6 июня 1958 года был обычным днем для большинства людей, но только не для моих родителей. В этот день родился я, солнечным летним утром в роддоме «Скарсдейл», что в Честерфилде, и сразу же всех удивил. Дело в том, что мама с папой ожидали, что родится девочка, и уже выбрали ей имя — Памела Джейн. О том, что я мальчик, маме сразу же сообщила акушерка. «Знаете, миссис Баррел, это никакая не Памела, — сказала она. — Это мальчик!» И меня назвали Полом.

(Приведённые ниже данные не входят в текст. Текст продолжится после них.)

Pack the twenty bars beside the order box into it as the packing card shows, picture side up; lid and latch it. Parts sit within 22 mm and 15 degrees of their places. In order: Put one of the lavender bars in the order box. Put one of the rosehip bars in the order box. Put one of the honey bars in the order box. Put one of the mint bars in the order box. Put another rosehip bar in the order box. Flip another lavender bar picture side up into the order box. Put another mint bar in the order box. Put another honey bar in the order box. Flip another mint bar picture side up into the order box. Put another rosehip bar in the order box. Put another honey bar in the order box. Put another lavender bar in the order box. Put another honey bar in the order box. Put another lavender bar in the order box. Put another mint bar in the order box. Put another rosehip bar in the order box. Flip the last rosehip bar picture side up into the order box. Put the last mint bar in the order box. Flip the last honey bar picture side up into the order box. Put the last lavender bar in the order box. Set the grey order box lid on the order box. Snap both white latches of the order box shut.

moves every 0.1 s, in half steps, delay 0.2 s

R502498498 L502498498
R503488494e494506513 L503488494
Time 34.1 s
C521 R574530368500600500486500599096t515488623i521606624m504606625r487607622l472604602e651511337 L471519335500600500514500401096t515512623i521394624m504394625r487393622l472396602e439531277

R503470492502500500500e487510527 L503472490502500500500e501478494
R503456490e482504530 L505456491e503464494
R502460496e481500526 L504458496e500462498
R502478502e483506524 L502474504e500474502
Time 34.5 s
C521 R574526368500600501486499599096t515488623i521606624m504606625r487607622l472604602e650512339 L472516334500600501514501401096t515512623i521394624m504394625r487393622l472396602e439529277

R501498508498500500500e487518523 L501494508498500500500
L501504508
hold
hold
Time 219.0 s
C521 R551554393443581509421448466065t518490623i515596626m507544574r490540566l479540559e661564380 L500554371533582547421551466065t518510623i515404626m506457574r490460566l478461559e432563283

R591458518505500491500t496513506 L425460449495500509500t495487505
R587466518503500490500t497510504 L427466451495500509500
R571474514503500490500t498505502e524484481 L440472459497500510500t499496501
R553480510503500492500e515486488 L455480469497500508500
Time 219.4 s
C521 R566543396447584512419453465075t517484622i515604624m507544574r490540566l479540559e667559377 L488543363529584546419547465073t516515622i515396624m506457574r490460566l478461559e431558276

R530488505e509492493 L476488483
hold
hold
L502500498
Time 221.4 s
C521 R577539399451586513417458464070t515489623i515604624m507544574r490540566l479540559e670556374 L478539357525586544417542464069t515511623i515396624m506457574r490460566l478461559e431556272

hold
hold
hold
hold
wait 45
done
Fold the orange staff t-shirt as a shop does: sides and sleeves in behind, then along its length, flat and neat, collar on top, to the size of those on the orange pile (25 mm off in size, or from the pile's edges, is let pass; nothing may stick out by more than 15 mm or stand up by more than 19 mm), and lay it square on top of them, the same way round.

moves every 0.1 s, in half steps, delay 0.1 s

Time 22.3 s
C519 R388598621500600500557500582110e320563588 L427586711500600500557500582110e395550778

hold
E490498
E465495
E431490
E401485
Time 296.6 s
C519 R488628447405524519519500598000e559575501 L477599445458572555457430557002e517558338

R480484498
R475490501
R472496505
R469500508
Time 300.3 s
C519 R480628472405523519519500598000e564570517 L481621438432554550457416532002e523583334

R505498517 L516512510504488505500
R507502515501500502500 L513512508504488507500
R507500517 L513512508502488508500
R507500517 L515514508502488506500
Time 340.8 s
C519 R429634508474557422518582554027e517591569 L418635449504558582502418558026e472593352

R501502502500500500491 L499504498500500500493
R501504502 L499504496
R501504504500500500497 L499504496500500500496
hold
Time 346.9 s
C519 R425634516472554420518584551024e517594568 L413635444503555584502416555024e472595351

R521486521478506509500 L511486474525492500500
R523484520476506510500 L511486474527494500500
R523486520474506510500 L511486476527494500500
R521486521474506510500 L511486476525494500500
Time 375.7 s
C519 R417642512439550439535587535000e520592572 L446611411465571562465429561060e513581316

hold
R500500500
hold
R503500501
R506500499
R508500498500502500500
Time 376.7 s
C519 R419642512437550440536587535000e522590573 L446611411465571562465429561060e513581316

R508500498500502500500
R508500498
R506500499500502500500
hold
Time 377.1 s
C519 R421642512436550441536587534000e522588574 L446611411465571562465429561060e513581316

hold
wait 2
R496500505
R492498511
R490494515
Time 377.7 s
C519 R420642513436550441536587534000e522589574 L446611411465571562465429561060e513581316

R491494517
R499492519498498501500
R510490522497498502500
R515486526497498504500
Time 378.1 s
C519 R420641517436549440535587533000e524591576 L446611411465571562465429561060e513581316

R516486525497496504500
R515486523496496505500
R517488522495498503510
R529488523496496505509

Моя мать мечтала о ребенке с самой свадьбы. А вот отец сомневался. И это сразу же стало основным поводом для ссор в молодой семье. Мама бросила работу в шахтерской столовой и в пабе, чтобы ухаживать за дедушкой Кёрком, и часто жаловалась отцу: «Я целыми сутками не выхожу из дома. Мне было бы гораздо веселее, если бы у меня бы ребеночек, которого я могла бы кормить и купать». Мам всегда спорила с отцом по поводу ребенка в спальне, дождавшись, когда дедушка заснет, В конце концов папа уступил. Однако, когда однажды вечером, в ноябре 1957 года, она узнала, что ждет ребенка, ее охватила тревога, а вот отец, наоборот, очень обрадовался.